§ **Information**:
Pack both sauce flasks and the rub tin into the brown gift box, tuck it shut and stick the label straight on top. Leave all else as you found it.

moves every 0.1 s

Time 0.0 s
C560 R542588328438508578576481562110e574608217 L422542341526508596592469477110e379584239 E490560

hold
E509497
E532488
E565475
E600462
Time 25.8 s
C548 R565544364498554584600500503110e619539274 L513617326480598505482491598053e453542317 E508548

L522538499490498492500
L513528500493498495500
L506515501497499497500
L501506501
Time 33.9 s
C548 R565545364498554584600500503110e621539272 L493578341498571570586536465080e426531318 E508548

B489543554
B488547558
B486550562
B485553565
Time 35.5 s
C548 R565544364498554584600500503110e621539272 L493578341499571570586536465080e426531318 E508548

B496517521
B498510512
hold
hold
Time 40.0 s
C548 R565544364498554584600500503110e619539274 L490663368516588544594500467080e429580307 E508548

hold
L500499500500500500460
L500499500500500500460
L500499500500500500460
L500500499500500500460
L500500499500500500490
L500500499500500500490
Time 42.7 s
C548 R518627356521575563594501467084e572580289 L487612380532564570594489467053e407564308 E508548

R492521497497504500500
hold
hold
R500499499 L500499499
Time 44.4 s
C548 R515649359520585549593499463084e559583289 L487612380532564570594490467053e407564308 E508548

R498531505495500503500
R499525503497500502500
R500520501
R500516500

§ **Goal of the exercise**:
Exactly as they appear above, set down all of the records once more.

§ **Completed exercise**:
Pack both sauce flasks and the rub tin into the brown gift box, tuck it shut and stick the label straight on top. Leave all else as you found it.

moves every 0.1 s

Time 0.0 s
C560 R542588328438508578576481562110e574608217 L422542341526508596592469477110e379584239 E490560

hold
E509497
E532488
E565475
E600462
Time 25.8 s
C548 R565544364498554584600500503110e619539274 L513617326480598505482491598053e453542317 E508548

L522538499490498492500
L513528500493498495500
L506515501497499497500
L501506501
Time 33.9 s
C548 R565545364498554584600500503110e621539272 L493578341498571570586536465080e426531318 E508548

B489543554
B488547558
B486550562
B485553565
Time 35.5 s
C548 R565544364498554584600500503110e621539272 L493578341499571570586536465080e426531318 E508548

B496517521
B498510512
hold
hold
Time 40.0 s
C548 R565544364498554584600500503110e619539274 L490663368516588544594500467080e429580307 E508548

hold
L500499500500500500460
L500499500500500500460
L500499500500500500460
L500500499500500500460
L500500499500500500490
L500500499500500500490
Time 42.7 s
C548 R518627356521575563594501467084e572580289 L487612380532564570594489467053e407564308 E508548

R492521497497504500500
hold
hold
R500499499 L500499499
Time 44.4 s
C548 R515649359520585549593499463084e559583289 L487612380532564570594490467053e407564308 E508548

R498531505495500503500
R499525503497500502500
R500520501
R500516500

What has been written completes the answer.